Methylene (IUPAC name: methylidene, also called carbene or methene) is an organic compound with the chemical formula CH2 (also written [CH2] and not to be confused with compressed hydrogen, which is also denoted CH2). It is a colourless gas that fluoresces in the mid-infrared range, and only persists in dilution, or as an adduct.

Methylene is the simplest carbene. It is usually detected only at very low temperatures or as a short-lived intermediate in chemical reactions.

== Nomenclature ==
The trivial name carbene is the preferred IUPAC name. The systematic names methylidene and dihydridocarbon, valid IUPAC names, are constructed according to the substitutive and additive nomenclatures, respectively.

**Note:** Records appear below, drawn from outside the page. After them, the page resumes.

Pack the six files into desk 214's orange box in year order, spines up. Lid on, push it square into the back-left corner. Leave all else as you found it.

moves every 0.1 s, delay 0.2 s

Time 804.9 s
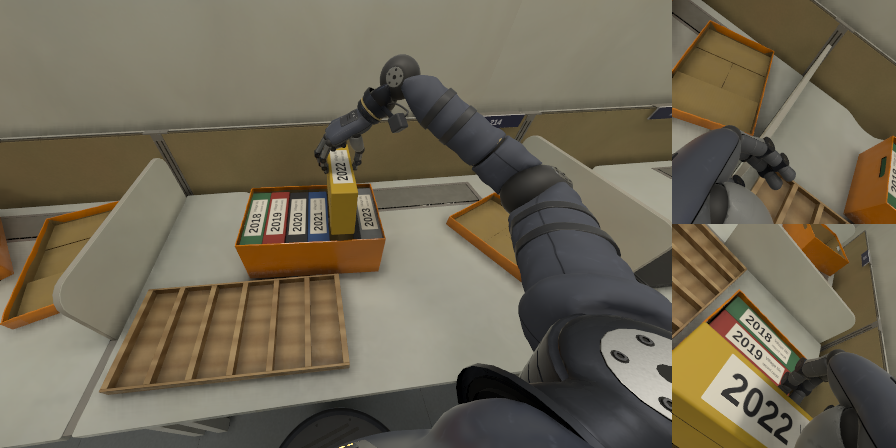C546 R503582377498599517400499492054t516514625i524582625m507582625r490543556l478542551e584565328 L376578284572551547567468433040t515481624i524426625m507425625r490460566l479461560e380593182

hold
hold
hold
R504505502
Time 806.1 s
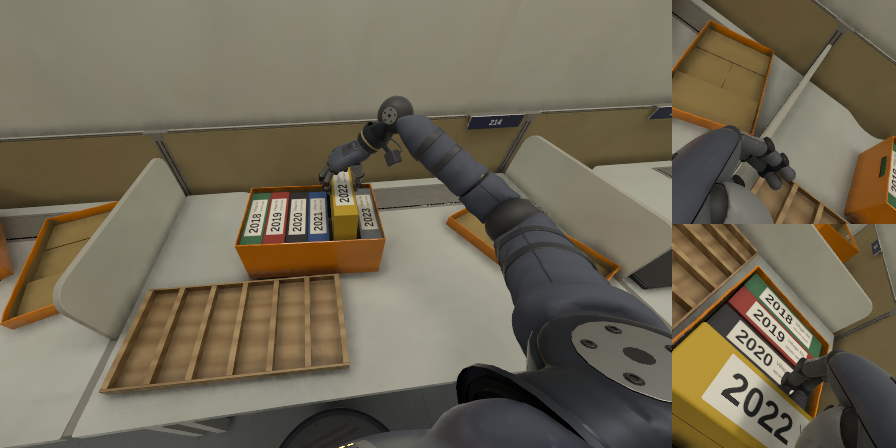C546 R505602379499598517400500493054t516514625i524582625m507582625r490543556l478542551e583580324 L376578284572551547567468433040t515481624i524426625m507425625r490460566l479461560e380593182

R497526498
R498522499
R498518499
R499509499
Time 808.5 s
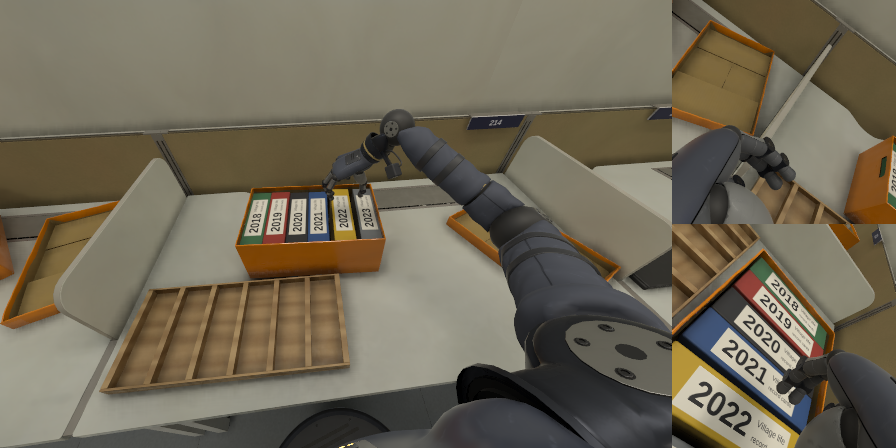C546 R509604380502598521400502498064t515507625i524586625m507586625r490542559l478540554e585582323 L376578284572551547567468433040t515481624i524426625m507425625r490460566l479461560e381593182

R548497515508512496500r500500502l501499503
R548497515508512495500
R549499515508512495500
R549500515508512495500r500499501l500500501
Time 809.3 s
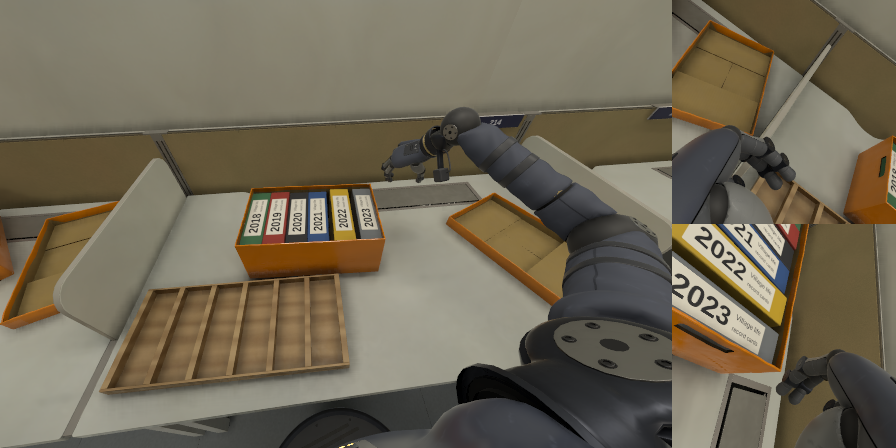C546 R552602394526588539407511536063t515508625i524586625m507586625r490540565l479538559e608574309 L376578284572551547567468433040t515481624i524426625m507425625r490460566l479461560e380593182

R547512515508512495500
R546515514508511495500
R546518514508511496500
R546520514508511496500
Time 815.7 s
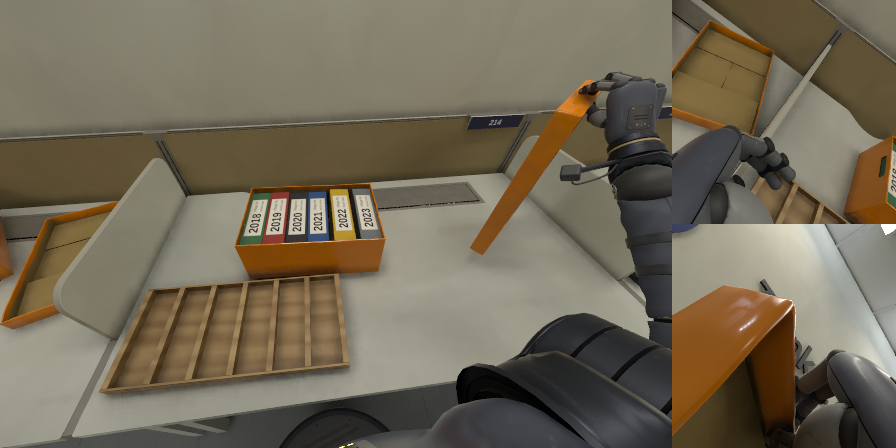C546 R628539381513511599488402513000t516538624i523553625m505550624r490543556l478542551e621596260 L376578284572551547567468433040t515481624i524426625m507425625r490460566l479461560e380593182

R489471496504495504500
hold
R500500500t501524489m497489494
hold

Methylidene is viewed as methane with two hydrogen atoms removed. By default, this name pays no regard to the radicality of the methylene. Although in a context where the radicality is considered, it can also name the non-radical excited state, whereas the radical ground state with two unpaired electrons is named methanediyl.

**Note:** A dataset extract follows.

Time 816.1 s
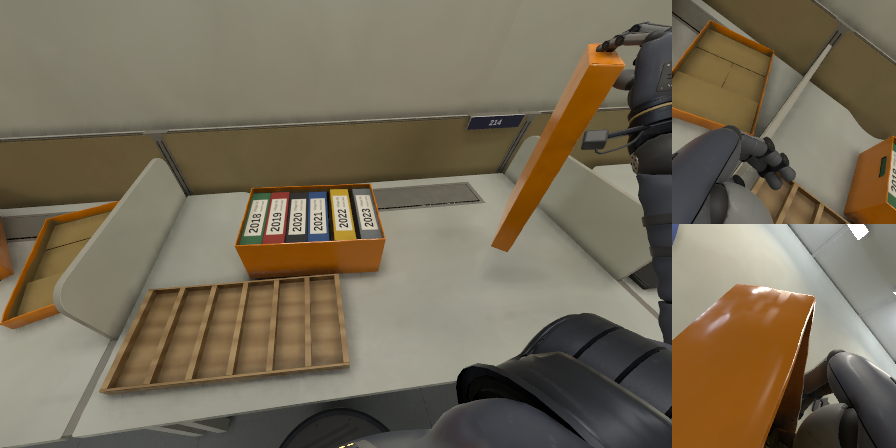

Methylene is also used as the trivial name for the substituent groups methanediyl (>(CH2)), and methylidene (=CH2). It was introduced as early as 1835 by French chemists Jean-Baptiste Dumas and Eugene Peligot after determining methanol's chemical structure. They coined it the Greek μέθυ (methy) "wine" and ὕλη (hȳlē) "forest, firewood, matter" with the intention of highlighting its origins, 'alcohol made from wood (substance)'.

===Methylidene group===

Chemical group (=CH2)

The blue part of this diagram of a propene molecule is a methylidene group.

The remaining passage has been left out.